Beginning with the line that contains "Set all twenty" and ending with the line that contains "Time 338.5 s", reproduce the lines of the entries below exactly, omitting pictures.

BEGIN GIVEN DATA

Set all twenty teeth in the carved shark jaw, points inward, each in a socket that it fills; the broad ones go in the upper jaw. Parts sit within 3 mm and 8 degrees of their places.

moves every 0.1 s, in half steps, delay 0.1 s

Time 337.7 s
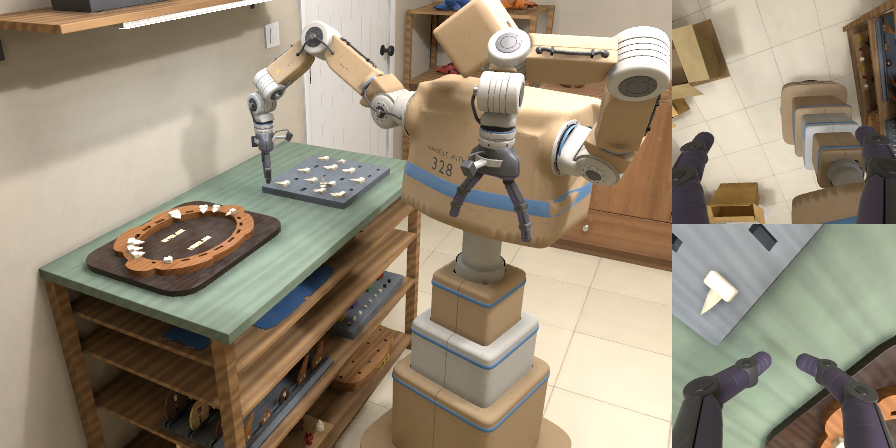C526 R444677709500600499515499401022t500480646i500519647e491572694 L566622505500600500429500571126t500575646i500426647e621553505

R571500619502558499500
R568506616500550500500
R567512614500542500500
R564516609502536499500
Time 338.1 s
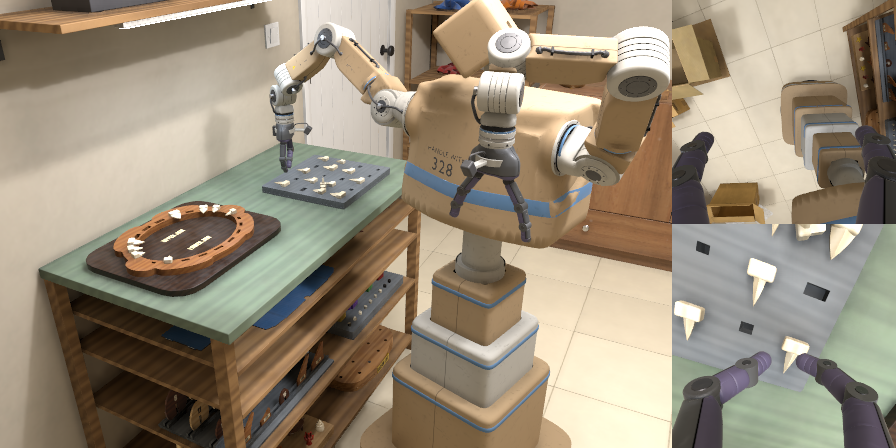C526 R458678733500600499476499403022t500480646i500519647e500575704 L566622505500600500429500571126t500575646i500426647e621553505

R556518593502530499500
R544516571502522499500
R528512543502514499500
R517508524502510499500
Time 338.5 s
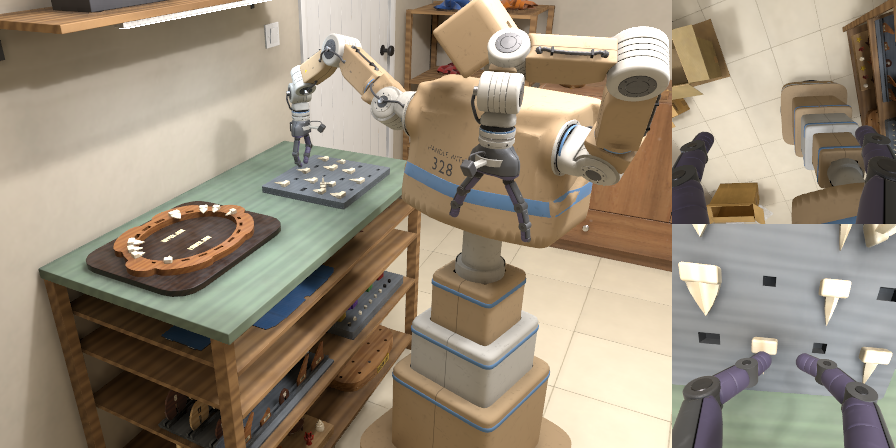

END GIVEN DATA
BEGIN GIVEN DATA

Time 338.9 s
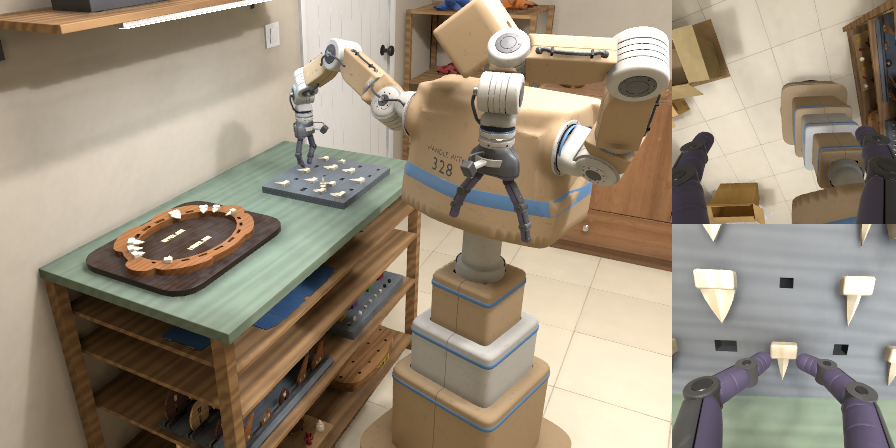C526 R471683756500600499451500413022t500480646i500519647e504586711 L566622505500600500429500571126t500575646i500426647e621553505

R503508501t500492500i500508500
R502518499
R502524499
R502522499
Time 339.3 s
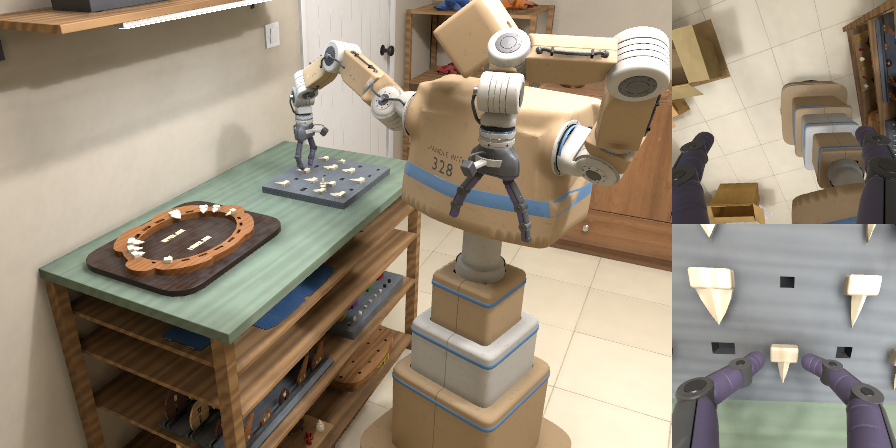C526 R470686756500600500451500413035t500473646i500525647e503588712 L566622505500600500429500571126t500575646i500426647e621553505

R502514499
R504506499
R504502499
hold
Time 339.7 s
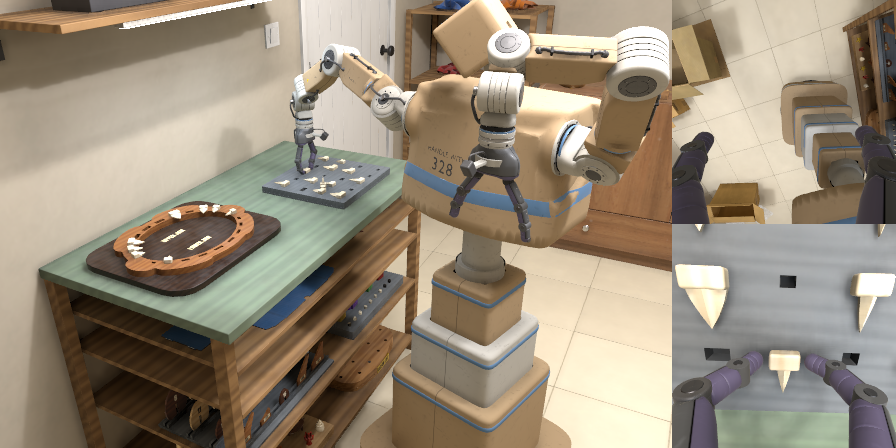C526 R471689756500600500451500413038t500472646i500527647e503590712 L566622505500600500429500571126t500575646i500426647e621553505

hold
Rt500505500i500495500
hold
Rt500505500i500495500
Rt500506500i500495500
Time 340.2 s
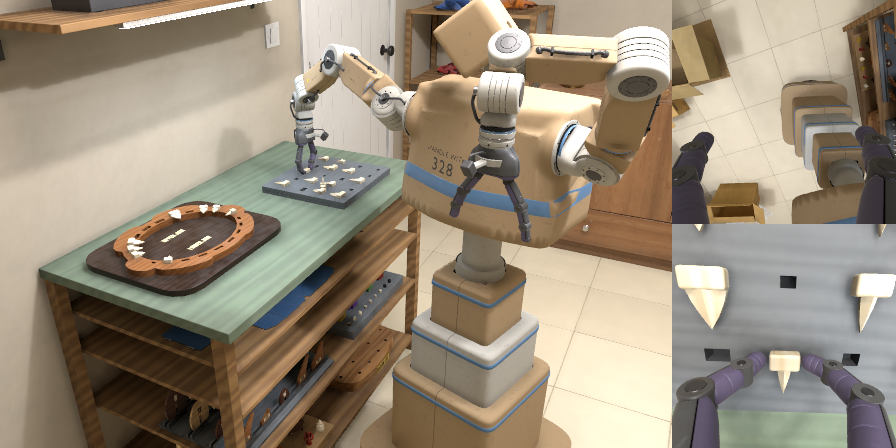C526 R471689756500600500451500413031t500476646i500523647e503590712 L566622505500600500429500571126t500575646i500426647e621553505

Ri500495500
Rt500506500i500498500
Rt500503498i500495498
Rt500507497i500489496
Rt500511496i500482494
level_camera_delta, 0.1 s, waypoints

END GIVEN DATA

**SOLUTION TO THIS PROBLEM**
Set all twenty teeth in the carved shark jaw, points inward, each in a socket that it fills; the broad ones go in the upper jaw. Parts sit within 3 mm and 8 degrees of their places.

moves every 0.1 s, in half steps, delay 0.1 s

Time 337.7 s
C526 R444677709500600499515499401022t500480646i500519647e491572694 L566622505500600500429500571126t500575646i500426647e621553505

R571500619502558499500
R568506616500550500500
R567512614500542500500
R564516609502536499500
Time 338.1 s
C526 R458678733500600499476499403022t500480646i500519647e500575704 L566622505500600500429500571126t500575646i500426647e621553505

R556518593502530499500
R544516571502522499500
R528512543502514499500
R517508524502510499500
Time 338.5 s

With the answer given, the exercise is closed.